The Seattle Seahawks' success is beginning to change the landscape of the rest of the NFL. After winning the Super Bowl last season, former offensive coordinator Klint Kubiak, after being with the team for just one year, became the head coach for the Las Vegas Raiders. Which coach might be the next to leave?
To be sure, none of the coaches leaving recently has to do with anything negative. Other teams want to hire the personnel Seattle has because they hope that will lead to their own high-end success. That is why the next coach to go could be special teams coordinator Jay Harbaugh.
Most teams would rather hire someone with head coaching experience or a rising offensive or defensive coordinator. Promoting a special teams coordinator can be a brilliant move, however, and Harbaugh is the perfect example of that.
Seattle Seahawks special teams coordinator Jay Harbaugh could be the next coach to get a promotion out of the PNW
For one, he has shown he can develop one of the best units in the league, if not the best.
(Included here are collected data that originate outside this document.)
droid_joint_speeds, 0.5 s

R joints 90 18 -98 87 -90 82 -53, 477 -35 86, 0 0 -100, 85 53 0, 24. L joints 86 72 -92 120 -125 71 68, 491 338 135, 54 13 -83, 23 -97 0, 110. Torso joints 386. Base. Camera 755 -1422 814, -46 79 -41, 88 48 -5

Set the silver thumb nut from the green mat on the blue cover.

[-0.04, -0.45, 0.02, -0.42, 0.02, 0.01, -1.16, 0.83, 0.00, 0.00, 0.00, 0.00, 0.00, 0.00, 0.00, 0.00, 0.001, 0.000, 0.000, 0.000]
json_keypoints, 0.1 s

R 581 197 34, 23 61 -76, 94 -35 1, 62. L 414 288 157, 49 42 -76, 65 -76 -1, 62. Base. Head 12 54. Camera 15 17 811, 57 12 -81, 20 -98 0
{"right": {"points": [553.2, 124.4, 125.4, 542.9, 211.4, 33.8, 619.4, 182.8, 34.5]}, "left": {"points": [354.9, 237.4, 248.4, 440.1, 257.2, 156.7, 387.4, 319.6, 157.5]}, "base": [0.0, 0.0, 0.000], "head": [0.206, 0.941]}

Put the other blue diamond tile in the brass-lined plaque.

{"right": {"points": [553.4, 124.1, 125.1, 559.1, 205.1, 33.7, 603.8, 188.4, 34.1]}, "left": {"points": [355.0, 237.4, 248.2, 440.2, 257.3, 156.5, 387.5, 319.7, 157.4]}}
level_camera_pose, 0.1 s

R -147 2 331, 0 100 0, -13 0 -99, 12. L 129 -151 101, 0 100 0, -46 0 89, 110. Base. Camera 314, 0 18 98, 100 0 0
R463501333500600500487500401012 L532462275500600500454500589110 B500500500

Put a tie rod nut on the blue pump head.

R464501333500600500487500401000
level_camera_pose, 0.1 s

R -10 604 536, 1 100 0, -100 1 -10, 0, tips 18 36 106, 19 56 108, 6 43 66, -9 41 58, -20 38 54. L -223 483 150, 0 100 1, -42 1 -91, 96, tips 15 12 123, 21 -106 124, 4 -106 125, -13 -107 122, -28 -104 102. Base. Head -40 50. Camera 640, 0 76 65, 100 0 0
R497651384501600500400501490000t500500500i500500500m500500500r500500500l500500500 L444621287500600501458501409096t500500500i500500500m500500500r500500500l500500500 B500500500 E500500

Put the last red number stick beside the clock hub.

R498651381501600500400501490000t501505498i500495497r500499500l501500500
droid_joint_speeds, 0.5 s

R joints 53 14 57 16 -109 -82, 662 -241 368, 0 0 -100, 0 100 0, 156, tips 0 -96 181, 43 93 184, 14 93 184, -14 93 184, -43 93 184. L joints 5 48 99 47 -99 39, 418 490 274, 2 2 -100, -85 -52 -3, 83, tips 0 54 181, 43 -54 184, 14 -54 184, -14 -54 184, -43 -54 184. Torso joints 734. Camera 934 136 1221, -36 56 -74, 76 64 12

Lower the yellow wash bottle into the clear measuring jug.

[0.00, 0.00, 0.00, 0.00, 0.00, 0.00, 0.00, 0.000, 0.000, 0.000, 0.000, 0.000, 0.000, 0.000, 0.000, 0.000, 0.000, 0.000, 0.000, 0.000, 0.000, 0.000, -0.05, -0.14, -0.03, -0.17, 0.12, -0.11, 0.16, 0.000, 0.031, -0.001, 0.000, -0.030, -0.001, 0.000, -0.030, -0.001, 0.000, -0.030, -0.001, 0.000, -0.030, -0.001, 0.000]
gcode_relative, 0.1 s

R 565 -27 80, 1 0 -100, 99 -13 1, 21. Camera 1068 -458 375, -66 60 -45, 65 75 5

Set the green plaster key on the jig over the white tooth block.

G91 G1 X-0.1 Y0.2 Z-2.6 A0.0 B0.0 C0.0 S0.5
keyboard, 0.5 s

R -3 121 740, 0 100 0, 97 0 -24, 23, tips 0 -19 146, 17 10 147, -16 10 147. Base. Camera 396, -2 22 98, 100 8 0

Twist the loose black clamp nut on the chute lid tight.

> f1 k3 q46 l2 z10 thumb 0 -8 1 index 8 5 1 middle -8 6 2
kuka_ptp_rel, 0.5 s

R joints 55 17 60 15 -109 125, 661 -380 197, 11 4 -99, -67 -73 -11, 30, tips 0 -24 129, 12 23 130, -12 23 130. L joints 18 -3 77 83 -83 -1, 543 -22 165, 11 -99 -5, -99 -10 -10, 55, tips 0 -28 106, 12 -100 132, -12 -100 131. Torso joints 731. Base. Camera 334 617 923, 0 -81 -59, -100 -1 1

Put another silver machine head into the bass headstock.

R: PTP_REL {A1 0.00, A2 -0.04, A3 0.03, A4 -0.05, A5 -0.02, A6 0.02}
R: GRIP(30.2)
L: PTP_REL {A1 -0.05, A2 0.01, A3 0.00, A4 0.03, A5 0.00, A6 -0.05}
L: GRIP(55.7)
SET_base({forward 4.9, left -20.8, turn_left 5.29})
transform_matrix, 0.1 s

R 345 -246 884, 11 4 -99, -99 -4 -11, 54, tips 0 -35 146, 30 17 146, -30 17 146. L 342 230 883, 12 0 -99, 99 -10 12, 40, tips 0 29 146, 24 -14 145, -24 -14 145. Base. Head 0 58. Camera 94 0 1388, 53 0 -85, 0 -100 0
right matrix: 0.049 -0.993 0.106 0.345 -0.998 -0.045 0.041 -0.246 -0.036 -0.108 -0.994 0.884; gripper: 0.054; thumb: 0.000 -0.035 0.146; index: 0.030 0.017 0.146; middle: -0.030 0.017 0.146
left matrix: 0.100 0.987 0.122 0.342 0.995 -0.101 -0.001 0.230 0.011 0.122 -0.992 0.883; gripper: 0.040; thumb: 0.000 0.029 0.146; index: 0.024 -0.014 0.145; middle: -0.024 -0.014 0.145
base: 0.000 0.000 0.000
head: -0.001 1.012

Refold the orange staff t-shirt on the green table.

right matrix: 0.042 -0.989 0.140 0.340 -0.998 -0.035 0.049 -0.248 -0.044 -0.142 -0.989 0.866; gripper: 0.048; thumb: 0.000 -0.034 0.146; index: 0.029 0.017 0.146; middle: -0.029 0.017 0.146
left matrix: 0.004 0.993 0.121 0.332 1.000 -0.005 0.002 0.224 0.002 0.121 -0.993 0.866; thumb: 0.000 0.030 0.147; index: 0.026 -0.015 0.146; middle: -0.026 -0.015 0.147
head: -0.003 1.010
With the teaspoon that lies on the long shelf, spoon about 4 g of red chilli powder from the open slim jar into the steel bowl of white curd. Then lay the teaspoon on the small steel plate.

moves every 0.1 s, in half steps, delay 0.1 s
While Seattle won the Super Bowl last season partly because of an elite defense, the third phase of the game was also elite, and not just because of the brilliance of kicker Jason Myers and punter Michael Dickson. The coverage units were also excellent.
Seattle allowed the fourth-fewest yards per kick return at 24.0, and while they allowed a not-good 15.5 yards per punt return, the team only allowed 19 returns on punts, second-best in the league. This means Dickson was angling the ball well, but that the coverage team was also being exactly where they needed to be to make punt returners think twice about doing their job.
Harbaugh also has another important advantage. Both his father, Jim, and his uncle, John, have been successful head coaches in the league. Moreover, John Harbaugh was a special teams coordinator himself before becoming the Baltimore Ravens head coach in 2008 (he coached defensive backs alone for one season before joining Baltimore).
John won a Super Bowl, of course, and led his team to the playoffs 12 times in 18 years as the head man with the Ravens. That level of success would indicate to other teams that hiring someone from the same family with the same kind of coaching history might translate to great things.
Jay Harbaugh would have learned football at the knee of his father and uncle, and both have been in the NFL long enough and with mostly positive situations that teams would give the current Seattle Seahawks special teams coordinator a closer look for head coach than others who hold the same job.
Should the Seahawks reach the playoffs again in 2026 and special teams be a huge reason why, fans shouldn't be surprised if Jay Harbaugh is being looked at as a possible head coach. Eventually, many teams could feature acolytes of Mike Macdonald.